At the end of June, the overall deficit was £201.5m, 27.5% higher than in June 2015, according to its interim report published on 26 July.
The deficit of the UK scheme, which is the biggest of all DB funds sponsored by JLT, increased 23% in the 12-month period, rising from £147.3m to £181.4m. The scheme's liabilities rose to £646.3m while the value of assets fell slightly to £464.9m.
A spokesperson for JLT said the deficit increase was due to low interest rates.
They said: "This is primarily liability measurement driven and reflects the continued global low interest rate environment. The accounting liabilities increased mainly due to a significant fall in the corporate bond discount rate used by companies to measure liabilities.
"This was partially offset by a decrease in inflation rates and positive performance on scheme assets."

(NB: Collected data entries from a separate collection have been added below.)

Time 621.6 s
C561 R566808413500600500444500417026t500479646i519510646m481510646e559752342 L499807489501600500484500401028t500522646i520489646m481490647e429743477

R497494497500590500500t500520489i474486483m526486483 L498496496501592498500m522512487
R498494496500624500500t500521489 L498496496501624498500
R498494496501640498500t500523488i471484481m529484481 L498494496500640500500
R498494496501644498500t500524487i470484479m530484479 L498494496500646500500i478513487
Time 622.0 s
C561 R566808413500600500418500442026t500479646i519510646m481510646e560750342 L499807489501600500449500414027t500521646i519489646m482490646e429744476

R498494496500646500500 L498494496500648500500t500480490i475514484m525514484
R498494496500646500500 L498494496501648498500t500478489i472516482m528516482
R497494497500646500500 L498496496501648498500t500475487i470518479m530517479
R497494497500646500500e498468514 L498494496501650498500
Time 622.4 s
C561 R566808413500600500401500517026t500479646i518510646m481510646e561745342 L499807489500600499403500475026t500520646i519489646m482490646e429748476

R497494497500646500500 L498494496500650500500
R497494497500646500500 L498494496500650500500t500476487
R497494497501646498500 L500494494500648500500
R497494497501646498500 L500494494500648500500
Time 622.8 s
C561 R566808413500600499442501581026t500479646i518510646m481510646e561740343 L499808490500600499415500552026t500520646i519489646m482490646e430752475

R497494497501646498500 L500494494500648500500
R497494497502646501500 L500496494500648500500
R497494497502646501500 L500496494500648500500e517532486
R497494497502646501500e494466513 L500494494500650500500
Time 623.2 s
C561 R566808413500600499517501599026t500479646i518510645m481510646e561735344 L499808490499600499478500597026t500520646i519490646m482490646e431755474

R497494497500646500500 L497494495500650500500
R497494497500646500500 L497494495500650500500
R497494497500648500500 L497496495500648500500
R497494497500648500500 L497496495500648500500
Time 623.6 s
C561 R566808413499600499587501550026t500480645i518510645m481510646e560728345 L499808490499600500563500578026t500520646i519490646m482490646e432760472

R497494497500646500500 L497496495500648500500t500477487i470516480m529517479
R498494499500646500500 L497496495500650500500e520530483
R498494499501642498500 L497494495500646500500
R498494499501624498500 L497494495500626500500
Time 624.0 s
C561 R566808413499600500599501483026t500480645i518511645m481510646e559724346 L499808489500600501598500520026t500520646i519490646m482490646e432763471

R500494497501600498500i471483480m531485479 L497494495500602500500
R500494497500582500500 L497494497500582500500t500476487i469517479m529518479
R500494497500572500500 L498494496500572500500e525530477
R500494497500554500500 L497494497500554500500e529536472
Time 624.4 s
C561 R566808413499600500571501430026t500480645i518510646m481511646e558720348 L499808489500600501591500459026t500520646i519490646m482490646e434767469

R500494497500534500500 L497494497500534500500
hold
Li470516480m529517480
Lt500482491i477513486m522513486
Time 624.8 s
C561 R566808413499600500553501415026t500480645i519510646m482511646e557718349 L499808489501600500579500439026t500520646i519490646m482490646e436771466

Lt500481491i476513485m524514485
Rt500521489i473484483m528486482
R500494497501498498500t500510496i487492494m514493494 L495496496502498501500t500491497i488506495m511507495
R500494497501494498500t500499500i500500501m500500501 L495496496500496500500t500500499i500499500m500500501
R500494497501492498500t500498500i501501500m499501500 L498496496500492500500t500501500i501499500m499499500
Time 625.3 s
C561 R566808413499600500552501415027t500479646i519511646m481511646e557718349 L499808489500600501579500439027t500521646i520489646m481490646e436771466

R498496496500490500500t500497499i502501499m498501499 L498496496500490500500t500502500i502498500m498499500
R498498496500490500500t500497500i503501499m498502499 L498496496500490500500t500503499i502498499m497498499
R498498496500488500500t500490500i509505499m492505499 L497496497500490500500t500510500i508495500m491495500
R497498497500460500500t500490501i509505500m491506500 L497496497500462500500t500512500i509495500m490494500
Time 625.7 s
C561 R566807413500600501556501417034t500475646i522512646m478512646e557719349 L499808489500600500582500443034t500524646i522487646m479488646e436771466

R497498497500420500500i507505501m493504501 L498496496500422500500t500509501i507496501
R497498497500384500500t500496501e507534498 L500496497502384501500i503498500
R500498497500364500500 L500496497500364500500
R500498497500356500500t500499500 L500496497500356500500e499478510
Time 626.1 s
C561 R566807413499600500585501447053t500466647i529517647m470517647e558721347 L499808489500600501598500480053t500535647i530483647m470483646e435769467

The company, which runs an employee benefits business, said it was managing the risks of its UK scheme by hedging approximately a third of liabilities through buy-ins and other liability management initiatives.
Meanwhile, its overseas DB deficits had increased by 87% from £10.6m to £20.1m.
The spokesperson stressed its overseas schemes were "not material" as they represent just 10% of its total liabilities, and again blamed low interest rates.
They added: "The weakening of the Sterling exchange during the period, particularly following the EU referendum result, affected the conversion of the foreign currency valued deficit for GBP reporting purposes."
Earlier this month, the Pension Protection Fund's 7800 index reported total DB deficits had risen by £89bn to £383.6bn in June, while the aggregate funding ratio fell by 3.5% to 78%.